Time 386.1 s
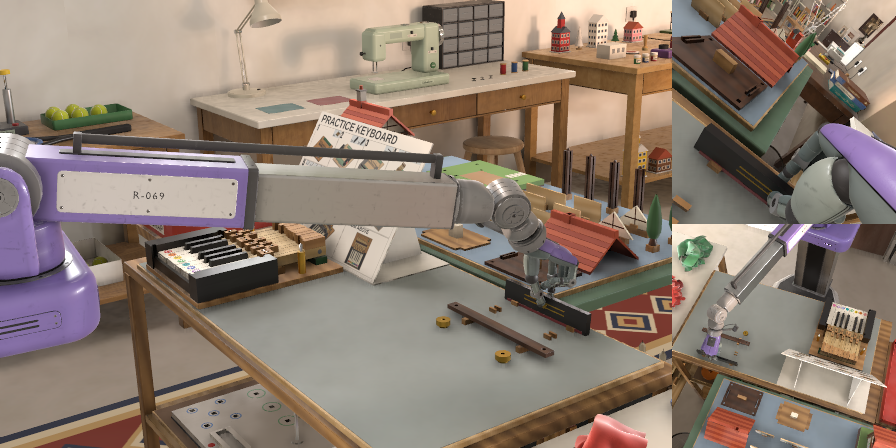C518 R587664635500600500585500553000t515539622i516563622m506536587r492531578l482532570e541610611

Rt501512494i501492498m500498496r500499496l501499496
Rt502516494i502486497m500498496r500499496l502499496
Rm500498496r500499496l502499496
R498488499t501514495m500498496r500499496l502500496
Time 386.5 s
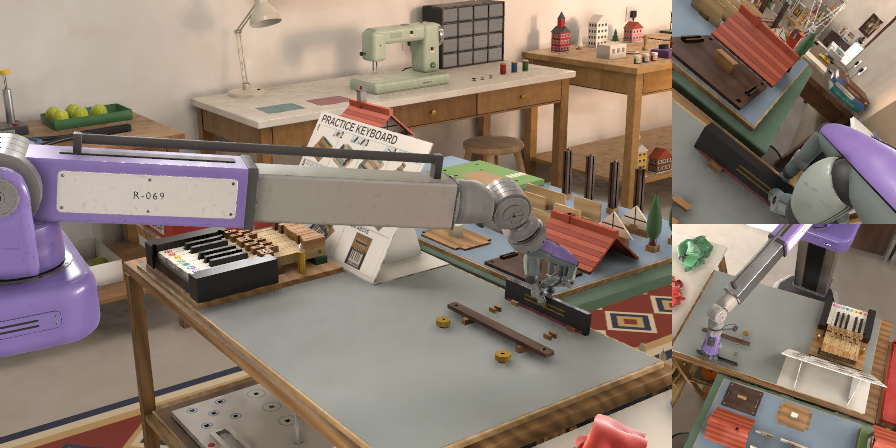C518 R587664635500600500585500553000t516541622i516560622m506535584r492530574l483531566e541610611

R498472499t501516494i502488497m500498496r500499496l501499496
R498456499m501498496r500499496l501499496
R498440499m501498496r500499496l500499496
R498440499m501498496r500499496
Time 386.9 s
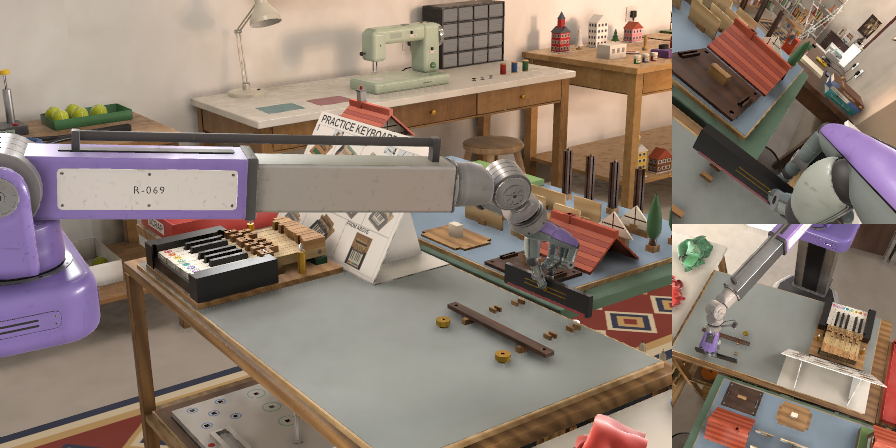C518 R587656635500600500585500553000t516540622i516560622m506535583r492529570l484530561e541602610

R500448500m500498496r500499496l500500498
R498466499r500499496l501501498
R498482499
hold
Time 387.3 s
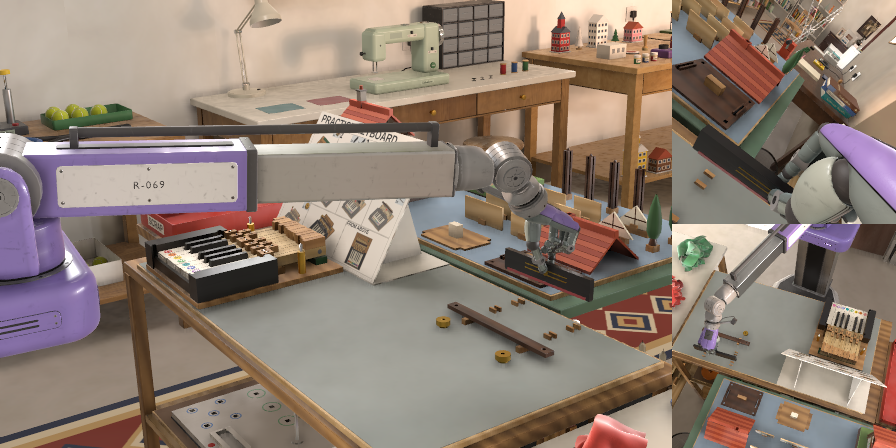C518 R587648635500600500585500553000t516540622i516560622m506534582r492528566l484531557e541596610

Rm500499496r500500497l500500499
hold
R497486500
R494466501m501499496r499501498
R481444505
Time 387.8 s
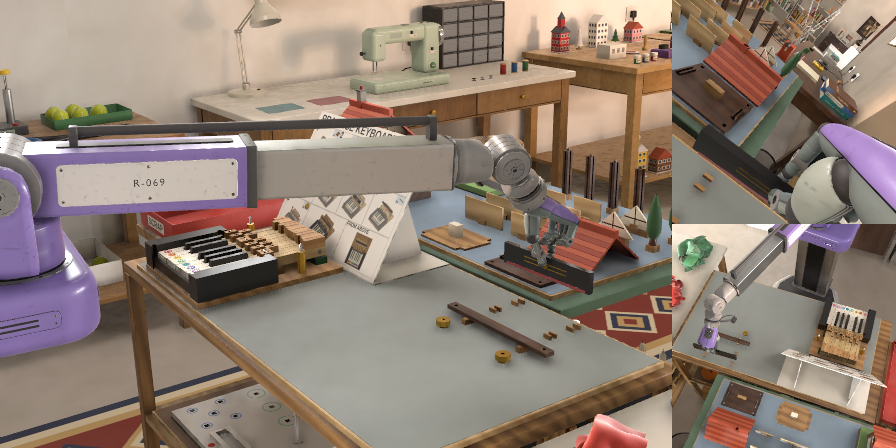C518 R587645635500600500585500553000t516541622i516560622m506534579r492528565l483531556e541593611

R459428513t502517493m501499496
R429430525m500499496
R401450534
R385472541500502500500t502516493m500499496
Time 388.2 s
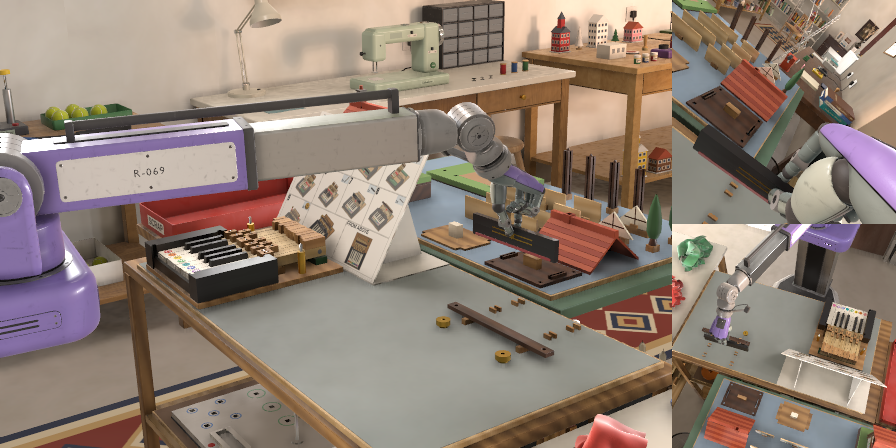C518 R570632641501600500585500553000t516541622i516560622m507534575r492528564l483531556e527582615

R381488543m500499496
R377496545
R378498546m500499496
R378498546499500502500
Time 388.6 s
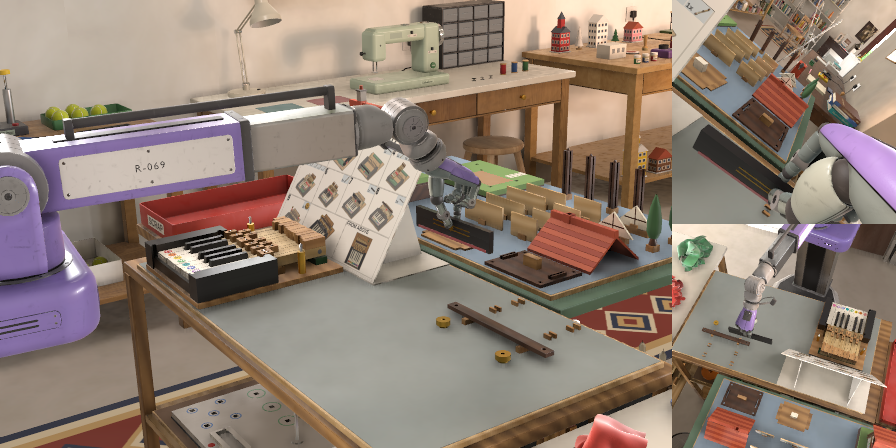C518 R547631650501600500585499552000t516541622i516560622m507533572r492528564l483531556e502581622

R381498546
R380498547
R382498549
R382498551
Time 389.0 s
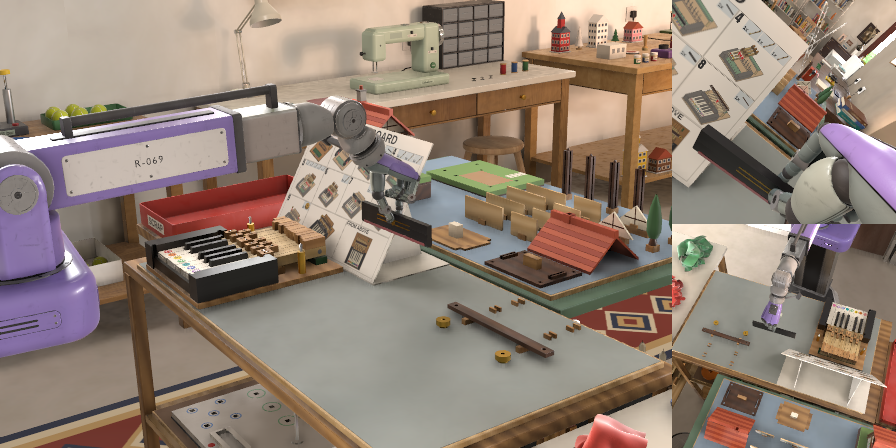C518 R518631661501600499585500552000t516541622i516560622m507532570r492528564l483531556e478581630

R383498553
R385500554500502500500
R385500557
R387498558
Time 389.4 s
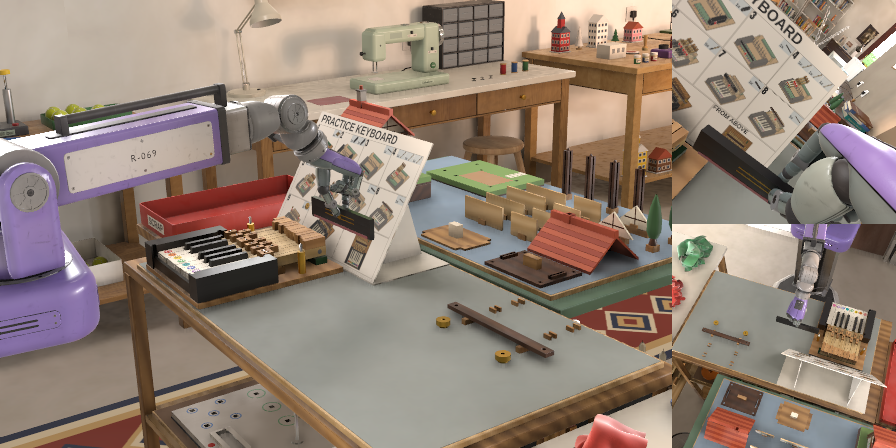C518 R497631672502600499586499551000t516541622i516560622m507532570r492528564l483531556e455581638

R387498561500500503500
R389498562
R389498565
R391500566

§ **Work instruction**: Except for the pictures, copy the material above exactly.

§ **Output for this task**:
Time 386.1 s
C518 R587664635500600500585500553000t515539622i516563622m506536587r492531578l482532570e541610611

Rt501512494i501492498m500498496r500499496l501499496
Rt502516494i502486497m500498496r500499496l502499496
Rm500498496r500499496l502499496
R498488499t501514495m500498496r500499496l502500496
Time 386.5 s
C518 R587664635500600500585500553000t516541622i516560622m506535584r492530574l483531566e541610611

R498472499t501516494i502488497m500498496r500499496l501499496
R498456499m501498496r500499496l501499496
R498440499m501498496r500499496l500499496
R498440499m501498496r500499496
Time 386.9 s
C518 R587656635500600500585500553000t516540622i516560622m506535583r492529570l484530561e541602610

R500448500m500498496r500499496l500500498
R498466499r500499496l501501498
R498482499
hold
Time 387.3 s
C518 R587648635500600500585500553000t516540622i516560622m506534582r492528566l484531557e541596610

Rm500499496r500500497l500500499
hold
R497486500
R494466501m501499496r499501498
R481444505
Time 387.8 s
C518 R587645635500600500585500553000t516541622i516560622m506534579r492528565l483531556e541593611

R459428513t502517493m501499496
R429430525m500499496
R401450534
R385472541500502500500t502516493m500499496
Time 388.2 s
C518 R570632641501600500585500553000t516541622i516560622m507534575r492528564l483531556e527582615

R381488543m500499496
R377496545
R378498546m500499496
R378498546499500502500
Time 388.6 s
C518 R547631650501600500585499552000t516541622i516560622m507533572r492528564l483531556e502581622

R381498546
R380498547
R382498549
R382498551
Time 389.0 s
C518 R518631661501600499585500552000t516541622i516560622m507532570r492528564l483531556e478581630

R383498553
R385500554500502500500
R385500557
R387498558
Time 389.4 s
C518 R497631672502600499586499551000t516541622i516560622m507532570r492528564l483531556e455581638

R387498561500500503500
R389498562
R389498565
R391500566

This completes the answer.